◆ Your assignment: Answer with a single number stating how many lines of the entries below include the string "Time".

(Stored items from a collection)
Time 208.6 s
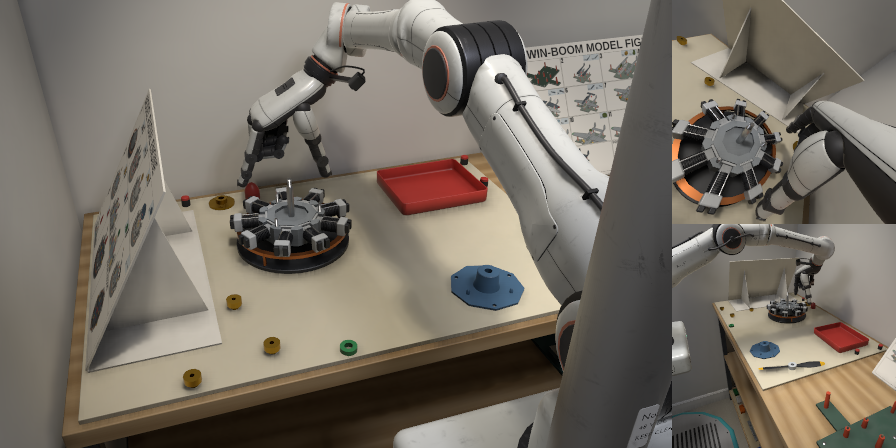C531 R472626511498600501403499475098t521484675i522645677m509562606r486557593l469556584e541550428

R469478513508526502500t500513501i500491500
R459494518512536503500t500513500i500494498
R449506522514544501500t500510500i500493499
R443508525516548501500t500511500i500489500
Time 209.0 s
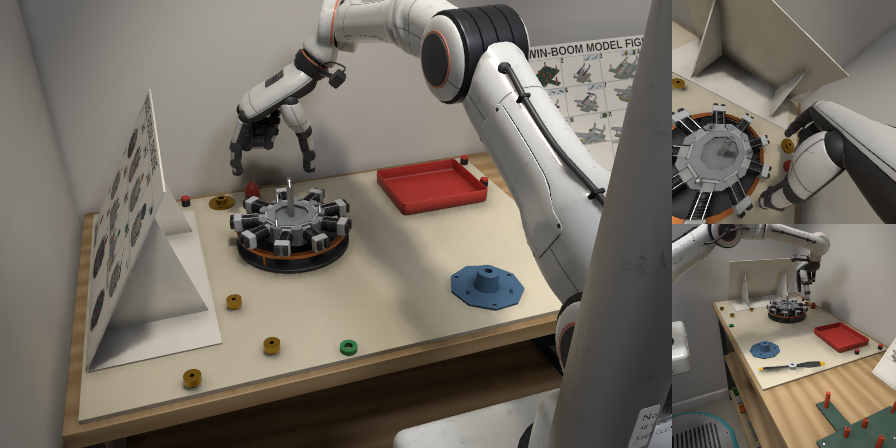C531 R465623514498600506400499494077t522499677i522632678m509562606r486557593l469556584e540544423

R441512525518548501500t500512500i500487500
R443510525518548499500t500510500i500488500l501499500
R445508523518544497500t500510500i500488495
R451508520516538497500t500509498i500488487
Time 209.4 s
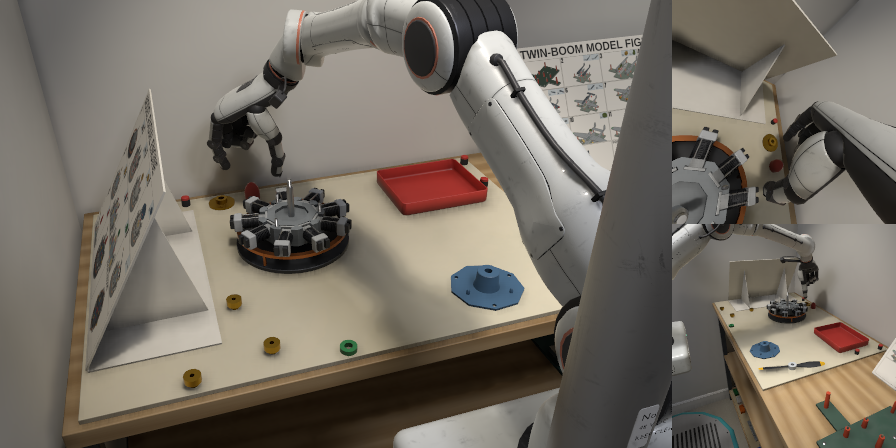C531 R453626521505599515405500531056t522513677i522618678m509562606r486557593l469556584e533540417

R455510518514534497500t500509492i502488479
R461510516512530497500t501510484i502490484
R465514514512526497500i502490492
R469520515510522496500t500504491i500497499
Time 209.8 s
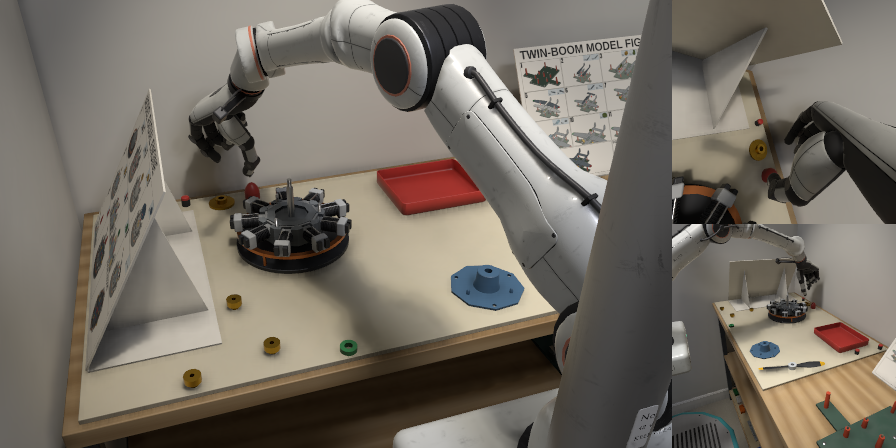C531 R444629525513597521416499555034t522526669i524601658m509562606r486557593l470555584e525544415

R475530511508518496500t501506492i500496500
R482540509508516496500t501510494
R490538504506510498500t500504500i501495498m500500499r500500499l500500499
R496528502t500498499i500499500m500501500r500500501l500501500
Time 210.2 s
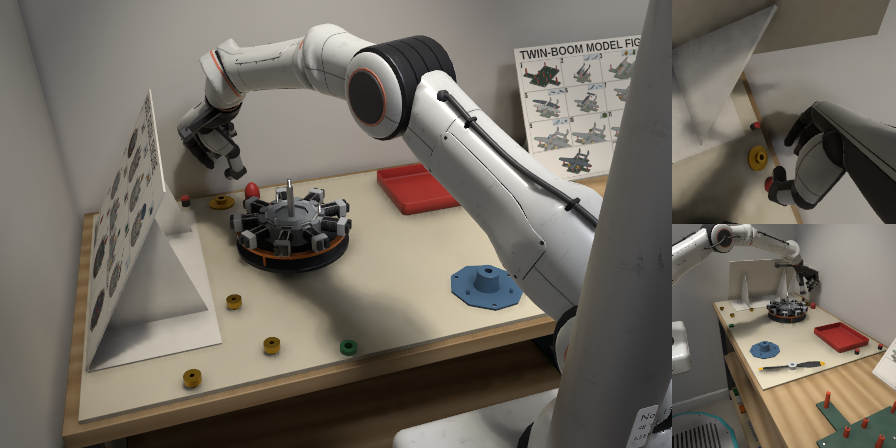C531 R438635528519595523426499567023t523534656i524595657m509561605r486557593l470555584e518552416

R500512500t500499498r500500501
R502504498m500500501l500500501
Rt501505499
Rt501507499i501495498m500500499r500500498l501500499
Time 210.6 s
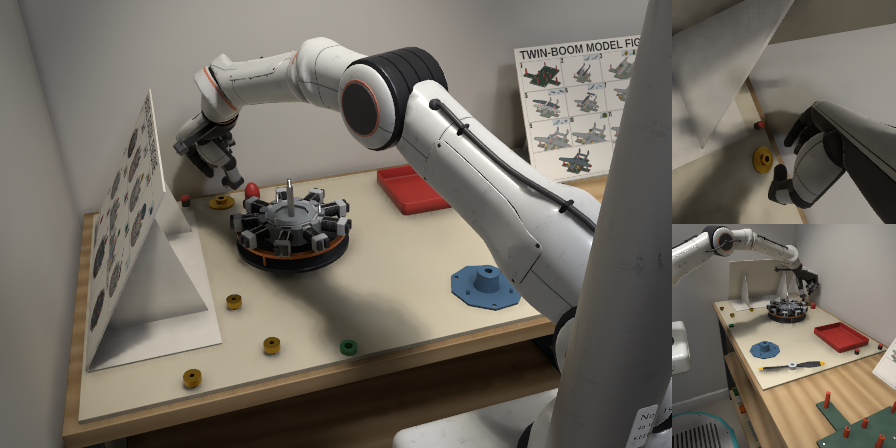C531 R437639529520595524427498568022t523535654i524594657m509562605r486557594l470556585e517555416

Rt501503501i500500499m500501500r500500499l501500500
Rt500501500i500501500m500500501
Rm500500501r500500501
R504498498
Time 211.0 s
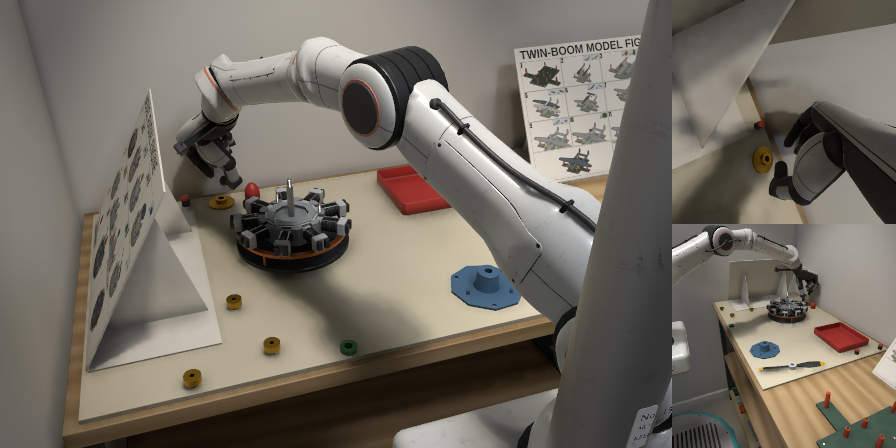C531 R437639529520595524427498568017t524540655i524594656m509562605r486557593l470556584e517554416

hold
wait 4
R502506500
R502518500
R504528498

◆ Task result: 7